Thursday 3 September 2015

Maha Aung Mye Bon Thar Pagoda in Pyin Oo Lwin



This Pagoda is located in the downtown area of Pyin Oo Lwin, just south of the main market, and near some of the town’s historic sites. It is therefore a favorite for local residents, and its spacious compound and numerous structures also provide a welcome refuge for any yogi passing through to make use of the site for practice. On the Mandalay-Lashio road, heading towards Lashio, it is on the right side just before the main intersection with Zeiygo Road.

According to Lonely Planet, never a particularly careful or sensitive arbiter of social customs, it also “insists on broadcasting Buddhist lectures through its loudspeakers just in case you weren’t already awake” in the mornings; although likely this was just the complaint of a travel writer who stayed up too late and didn’t take the time to understand the common Buddhist practice of reciting suttas at pagodas. 

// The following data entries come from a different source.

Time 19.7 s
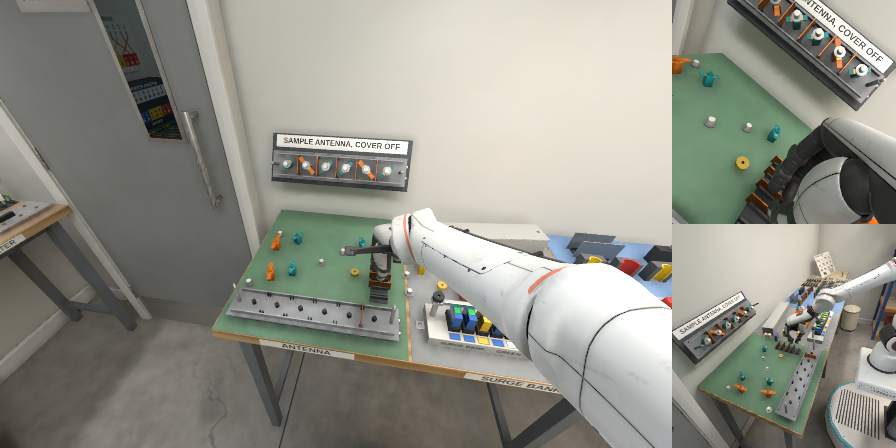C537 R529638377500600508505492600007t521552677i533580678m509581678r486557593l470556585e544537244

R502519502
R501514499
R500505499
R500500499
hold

A wiser discussion on the Burmese practice of disseminating Buddhist suttas comes from 
Paññobhāsa Bhikkhu, an American forest monk who has lived here for almost two decads. He writes:

"Anyone who has spent much time in Burma will be familiar with the Patthan pweh, or Paṭṭhāna festival—an event in which monks recite Paṭṭhāna, the last portion of the Abhidhamma Piṭaka, over loudspeakers, in relay, sometimes around the clock for several days in succession. To a Westerner who appreciates peace and quiet they are little more than an affliction, but the Burmese love and esteem them. I have often considered that it would be more to the people's benefit to recite something they would actually understand, like a Burmese translation of the Dhammapada; as even most of the monks who chant Paṭṭhāna in Pali don't really understand it. It is considered to be 'unreadable' as a literary document, even to those who know Pali... The reason for these very loud chanting festivals is that, according to the commentarial tradition, the last book of the last section of the Canon (i.e., Paṭṭhāna), will be the first portion of the Tipitaka to disappear from this world, in accordance with the inexorable effects of impermanence. So by repeating these practically incomprehensible texts the monks are doing their best to keep Buddhism from disappearing from the earth. However—while Burmese monks revere and preserve Abhidhamma, the other two sections, Vinaya and the Suttas, are studied but not practiced all that much, allowing the disappearance to occur from first to last."